Convolution for inputs with multiple channels

  • Convolution layer takes an input of size N 1 × N 2 × C and produces an output of size M 1 × M 2 × P.
  • Each convolution uses a kernel of width k = 2 N + 1, which has k × k × C weights for each of the C input channels.
  • Output of each convolution is stacked together to give the final output of the convolution layer.
  • Total number of trainable parameters is (2 N + 1) × (2 N + 1) × P × C.

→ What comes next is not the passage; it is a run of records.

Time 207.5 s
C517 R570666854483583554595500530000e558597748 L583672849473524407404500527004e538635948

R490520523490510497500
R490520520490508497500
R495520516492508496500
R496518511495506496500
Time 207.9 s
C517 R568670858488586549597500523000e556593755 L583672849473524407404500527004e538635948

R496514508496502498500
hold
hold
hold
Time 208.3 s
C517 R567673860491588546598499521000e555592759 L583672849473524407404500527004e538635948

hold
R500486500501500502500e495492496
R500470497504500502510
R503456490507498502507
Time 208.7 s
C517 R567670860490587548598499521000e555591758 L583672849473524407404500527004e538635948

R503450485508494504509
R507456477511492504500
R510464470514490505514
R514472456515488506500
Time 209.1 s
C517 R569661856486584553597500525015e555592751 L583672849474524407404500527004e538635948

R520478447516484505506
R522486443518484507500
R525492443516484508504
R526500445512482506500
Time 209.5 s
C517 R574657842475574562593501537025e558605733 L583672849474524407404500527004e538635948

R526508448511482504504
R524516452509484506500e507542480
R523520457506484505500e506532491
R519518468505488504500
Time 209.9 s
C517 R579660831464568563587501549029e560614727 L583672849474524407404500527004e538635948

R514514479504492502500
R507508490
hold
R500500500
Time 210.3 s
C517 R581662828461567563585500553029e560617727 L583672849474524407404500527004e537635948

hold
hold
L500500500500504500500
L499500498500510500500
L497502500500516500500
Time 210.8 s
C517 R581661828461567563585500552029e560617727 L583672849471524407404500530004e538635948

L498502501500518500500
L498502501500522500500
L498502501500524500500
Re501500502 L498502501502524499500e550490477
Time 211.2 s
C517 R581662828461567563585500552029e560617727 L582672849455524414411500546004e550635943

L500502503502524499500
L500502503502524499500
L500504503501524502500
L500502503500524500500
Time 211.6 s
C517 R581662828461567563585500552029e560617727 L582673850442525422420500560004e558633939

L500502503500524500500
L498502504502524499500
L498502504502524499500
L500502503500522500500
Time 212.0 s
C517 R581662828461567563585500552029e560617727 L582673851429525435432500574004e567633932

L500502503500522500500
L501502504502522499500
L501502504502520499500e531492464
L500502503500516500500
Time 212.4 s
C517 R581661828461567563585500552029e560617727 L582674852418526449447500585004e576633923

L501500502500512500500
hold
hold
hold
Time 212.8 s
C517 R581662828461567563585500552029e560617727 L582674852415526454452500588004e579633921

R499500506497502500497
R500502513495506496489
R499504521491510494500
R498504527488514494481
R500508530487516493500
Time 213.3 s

Convolution neural network (cnn)

  • CNN used to solve image classification problem
  • Output of final pooling layer flattened to form vector
  • Vector passed through fully connected layers with activation function
  • Final fully connected layer reduces vector to C
  • Cross-entropy function used as loss function
  • Transpose convolution layers also called fractionally-strided layers
  • Upscaling done with reduction in number of channels

Image-to-image transformations

  • Image-to-image transformations are similar to function-to-function transformations.
  • U-Nets are a type of network used for these transformations.
  • U-Nets have a downward branch which downscales the image and an upward branch which upscales the image.
  • U-Nets also use skip connections to combine information from the downward and upward branches.

The problem with pinns

  • MLP takes input x and gives output y with trainable weights θ
  • PINN is a network that takes input x of underlying PDE and gives solution u(x) as output
  • PINN is trained by minimizing weighted sum of PDE and boundary residual
  • Changing f or g in PDE requires retraining of network

Parametrized pdes

  • Source term f is given as a parametric function
  • Network takes as input both x and α
  • Train network by minimizing loss function
  • Solution to PDE is u(x, α) = F(x, α; θ*)
  • Find solution for arbitrary, non-parametric f by approximating operators that map functions to functions

Operators

  • Operator N maps conductivity κ and boundary condition g to solution u of PDE
  • Operator N maps initial condition u0 to solution u at final time T
  • Examples 1 and 4 are linear operators, examples 2, 3 and 5 are non-linear
  • Interested in networks that approximate operator N
  • Two popular versions of networks: DeepONet and Fourier Neural Operator

Deep operator network (deeponet) architecture

  • Operator networks proposed by Chen and Chen
  • DeepONets comprise two neural networks
  • DeepONet approximates an operator N
  • Branch net B takes input from a set of functions and outputs a vector
  • Trunk net T takes input from a set of functions and outputs a vector
  • Dot product of branch and trunk net outputs is the final output of DeepONet
  • DeepONet can approximate any N (a)(x)
  • DeepONet uses pre-defined sensor points
  • Branch net is fully connected or convolutional
  • DeepONet expressivity can be improved by increasing parameters or latent vector dimension

Training deeponets

Error analysis for deeponets

  • Chen and Chen [5] have a theorem that states a DeepONet with a single hidden layer can approximate any nonlinear, continuous operator mapping with a certain accuracy.
  • The theorem has been extended to a deeper version of the network and generalized by removing the compactness assumptions on the spaces.
  • An estimate of the error in a DeepONet has been developed in [20] which states the error is bounded by the numerical solver used, the final training error, and the distance of any input from the training set.